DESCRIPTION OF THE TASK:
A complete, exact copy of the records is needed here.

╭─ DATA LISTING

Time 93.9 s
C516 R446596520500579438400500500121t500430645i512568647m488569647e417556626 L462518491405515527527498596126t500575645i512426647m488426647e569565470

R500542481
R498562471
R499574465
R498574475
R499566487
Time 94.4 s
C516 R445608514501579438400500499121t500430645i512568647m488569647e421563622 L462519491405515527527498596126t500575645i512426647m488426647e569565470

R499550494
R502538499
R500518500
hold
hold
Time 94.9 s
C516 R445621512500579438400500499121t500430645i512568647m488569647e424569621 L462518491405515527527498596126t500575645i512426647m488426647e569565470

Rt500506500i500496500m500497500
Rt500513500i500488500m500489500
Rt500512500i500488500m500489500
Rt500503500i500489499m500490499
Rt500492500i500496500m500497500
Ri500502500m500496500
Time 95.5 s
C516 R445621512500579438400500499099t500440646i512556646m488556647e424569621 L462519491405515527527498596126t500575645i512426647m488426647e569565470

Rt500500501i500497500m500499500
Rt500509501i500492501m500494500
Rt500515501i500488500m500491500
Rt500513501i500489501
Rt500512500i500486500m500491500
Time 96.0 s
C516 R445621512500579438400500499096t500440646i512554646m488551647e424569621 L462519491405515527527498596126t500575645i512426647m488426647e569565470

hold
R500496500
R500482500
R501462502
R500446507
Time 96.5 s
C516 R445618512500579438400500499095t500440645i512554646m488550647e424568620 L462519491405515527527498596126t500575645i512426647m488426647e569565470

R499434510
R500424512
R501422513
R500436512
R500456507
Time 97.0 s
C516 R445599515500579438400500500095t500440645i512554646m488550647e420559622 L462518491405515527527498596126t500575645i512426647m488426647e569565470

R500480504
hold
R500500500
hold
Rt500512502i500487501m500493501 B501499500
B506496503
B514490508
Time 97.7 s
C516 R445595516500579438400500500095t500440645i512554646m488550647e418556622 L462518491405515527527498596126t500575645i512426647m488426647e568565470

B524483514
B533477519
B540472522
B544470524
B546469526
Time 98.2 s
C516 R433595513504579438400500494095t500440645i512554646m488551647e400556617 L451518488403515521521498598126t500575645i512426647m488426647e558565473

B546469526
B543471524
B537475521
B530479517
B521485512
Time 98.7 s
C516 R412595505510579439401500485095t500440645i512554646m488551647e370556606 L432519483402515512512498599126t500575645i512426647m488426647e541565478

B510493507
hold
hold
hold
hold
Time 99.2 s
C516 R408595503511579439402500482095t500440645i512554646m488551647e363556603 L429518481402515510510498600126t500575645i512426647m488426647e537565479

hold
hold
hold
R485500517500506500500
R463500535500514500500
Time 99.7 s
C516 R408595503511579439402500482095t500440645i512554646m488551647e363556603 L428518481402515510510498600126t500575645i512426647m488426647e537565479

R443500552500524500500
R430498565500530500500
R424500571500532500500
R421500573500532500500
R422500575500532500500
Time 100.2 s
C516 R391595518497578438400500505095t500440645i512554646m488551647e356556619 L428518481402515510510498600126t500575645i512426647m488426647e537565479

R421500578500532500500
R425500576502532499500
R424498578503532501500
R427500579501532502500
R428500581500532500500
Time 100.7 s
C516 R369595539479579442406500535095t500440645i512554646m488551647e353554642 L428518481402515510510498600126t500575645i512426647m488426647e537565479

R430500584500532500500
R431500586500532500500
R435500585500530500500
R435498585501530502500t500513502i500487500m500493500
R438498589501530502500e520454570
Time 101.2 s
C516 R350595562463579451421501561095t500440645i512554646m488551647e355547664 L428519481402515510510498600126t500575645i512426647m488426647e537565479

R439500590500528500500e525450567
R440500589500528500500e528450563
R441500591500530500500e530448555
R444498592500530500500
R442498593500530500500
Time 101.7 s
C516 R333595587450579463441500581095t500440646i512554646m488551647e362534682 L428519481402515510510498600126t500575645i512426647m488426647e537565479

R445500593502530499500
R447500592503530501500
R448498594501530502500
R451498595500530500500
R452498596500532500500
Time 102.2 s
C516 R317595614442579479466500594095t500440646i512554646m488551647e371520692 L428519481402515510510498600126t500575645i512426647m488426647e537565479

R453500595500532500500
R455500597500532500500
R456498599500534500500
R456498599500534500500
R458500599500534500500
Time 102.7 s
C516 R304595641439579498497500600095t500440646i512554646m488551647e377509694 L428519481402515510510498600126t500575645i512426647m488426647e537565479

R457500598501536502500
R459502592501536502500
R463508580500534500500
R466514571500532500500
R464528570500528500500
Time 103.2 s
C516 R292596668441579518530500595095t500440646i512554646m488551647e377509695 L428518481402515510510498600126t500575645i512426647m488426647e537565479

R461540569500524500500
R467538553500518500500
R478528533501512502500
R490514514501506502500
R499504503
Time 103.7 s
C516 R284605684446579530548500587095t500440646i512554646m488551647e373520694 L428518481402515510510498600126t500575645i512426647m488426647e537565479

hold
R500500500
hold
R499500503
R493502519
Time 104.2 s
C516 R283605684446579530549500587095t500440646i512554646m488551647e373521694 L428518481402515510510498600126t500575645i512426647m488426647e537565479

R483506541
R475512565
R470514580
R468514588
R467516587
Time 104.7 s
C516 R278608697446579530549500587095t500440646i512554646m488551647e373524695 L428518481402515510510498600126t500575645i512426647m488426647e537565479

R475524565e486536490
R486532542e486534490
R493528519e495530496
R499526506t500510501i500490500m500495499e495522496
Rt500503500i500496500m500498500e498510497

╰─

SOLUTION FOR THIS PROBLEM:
Time 93.9 s
C516 R446596520500579438400500500121t500430645i512568647m488569647e417556626 L462518491405515527527498596126t500575645i512426647m488426647e569565470

R500542481
R498562471
R499574465
R498574475
R499566487
Time 94.4 s
C516 R445608514501579438400500499121t500430645i512568647m488569647e421563622 L462519491405515527527498596126t500575645i512426647m488426647e569565470

R499550494
R502538499
R500518500
hold
hold
Time 94.9 s
C516 R445621512500579438400500499121t500430645i512568647m488569647e424569621 L462518491405515527527498596126t500575645i512426647m488426647e569565470

Rt500506500i500496500m500497500
Rt500513500i500488500m500489500
Rt500512500i500488500m500489500
Rt500503500i500489499m500490499
Rt500492500i500496500m500497500
Ri500502500m500496500
Time 95.5 s
C516 R445621512500579438400500499099t500440646i512556646m488556647e424569621 L462519491405515527527498596126t500575645i512426647m488426647e569565470

Rt500500501i500497500m500499500
Rt500509501i500492501m500494500
Rt500515501i500488500m500491500
Rt500513501i500489501
Rt500512500i500486500m500491500
Time 96.0 s
C516 R445621512500579438400500499096t500440646i512554646m488551647e424569621 L462519491405515527527498596126t500575645i512426647m488426647e569565470

hold
R500496500
R500482500
R501462502
R500446507
Time 96.5 s
C516 R445618512500579438400500499095t500440645i512554646m488550647e424568620 L462519491405515527527498596126t500575645i512426647m488426647e569565470

R499434510
R500424512
R501422513
R500436512
R500456507
Time 97.0 s
C516 R445599515500579438400500500095t500440645i512554646m488550647e420559622 L462518491405515527527498596126t500575645i512426647m488426647e569565470

R500480504
hold
R500500500
hold
Rt500512502i500487501m500493501 B501499500
B506496503
B514490508
Time 97.7 s
C516 R445595516500579438400500500095t500440645i512554646m488550647e418556622 L462518491405515527527498596126t500575645i512426647m488426647e568565470

B524483514
B533477519
B540472522
B544470524
B546469526
Time 98.2 s
C516 R433595513504579438400500494095t500440645i512554646m488551647e400556617 L451518488403515521521498598126t500575645i512426647m488426647e558565473

B546469526
B543471524
B537475521
B530479517
B521485512
Time 98.7 s
C516 R412595505510579439401500485095t500440645i512554646m488551647e370556606 L432519483402515512512498599126t500575645i512426647m488426647e541565478

B510493507
hold
hold
hold
hold
Time 99.2 s
C516 R408595503511579439402500482095t500440645i512554646m488551647e363556603 L429518481402515510510498600126t500575645i512426647m488426647e537565479

hold
hold
hold
R485500517500506500500
R463500535500514500500
Time 99.7 s
C516 R408595503511579439402500482095t500440645i512554646m488551647e363556603 L428518481402515510510498600126t500575645i512426647m488426647e537565479

R443500552500524500500
R430498565500530500500
R424500571500532500500
R421500573500532500500
R422500575500532500500
Time 100.2 s
C516 R391595518497578438400500505095t500440645i512554646m488551647e356556619 L428518481402515510510498600126t500575645i512426647m488426647e537565479

R421500578500532500500
R425500576502532499500
R424498578503532501500
R427500579501532502500
R428500581500532500500
Time 100.7 s
C516 R369595539479579442406500535095t500440645i512554646m488551647e353554642 L428518481402515510510498600126t500575645i512426647m488426647e537565479

R430500584500532500500
R431500586500532500500
R435500585500530500500
R435498585501530502500t500513502i500487500m500493500
R438498589501530502500e520454570
Time 101.2 s
C516 R350595562463579451421501561095t500440645i512554646m488551647e355547664 L428519481402515510510498600126t500575645i512426647m488426647e537565479

R439500590500528500500e525450567
R440500589500528500500e528450563
R441500591500530500500e530448555
R444498592500530500500
R442498593500530500500
Time 101.7 s
C516 R333595587450579463441500581095t500440646i512554646m488551647e362534682 L428519481402515510510498600126t500575645i512426647m488426647e537565479

R445500593502530499500
R447500592503530501500
R448498594501530502500
R451498595500530500500
R452498596500532500500
Time 102.2 s
C516 R317595614442579479466500594095t500440646i512554646m488551647e371520692 L428519481402515510510498600126t500575645i512426647m488426647e537565479

R453500595500532500500
R455500597500532500500
R456498599500534500500
R456498599500534500500
R458500599500534500500
Time 102.7 s
C516 R304595641439579498497500600095t500440646i512554646m488551647e377509694 L428519481402515510510498600126t500575645i512426647m488426647e537565479

R457500598501536502500
R459502592501536502500
R463508580500534500500
R466514571500532500500
R464528570500528500500
Time 103.2 s
C516 R292596668441579518530500595095t500440646i512554646m488551647e377509695 L428518481402515510510498600126t500575645i512426647m488426647e537565479

R461540569500524500500
R467538553500518500500
R478528533501512502500
R490514514501506502500
R499504503
Time 103.7 s
C516 R284605684446579530548500587095t500440646i512554646m488551647e373520694 L428518481402515510510498600126t500575645i512426647m488426647e537565479

hold
R500500500
hold
R499500503
R493502519
Time 104.2 s
C516 R283605684446579530549500587095t500440646i512554646m488551647e373521694 L428518481402515510510498600126t500575645i512426647m488426647e537565479

R483506541
R475512565
R470514580
R468514588
R467516587
Time 104.7 s
C516 R278608697446579530549500587095t500440646i512554646m488551647e373524695 L428518481402515510510498600126t500575645i512426647m488426647e537565479

R475524565e486536490
R486532542e486534490
R493528519e495530496
R499526506t500510501i500490500m500495499e495522496
Rt500503500i500496500m500498500e498510497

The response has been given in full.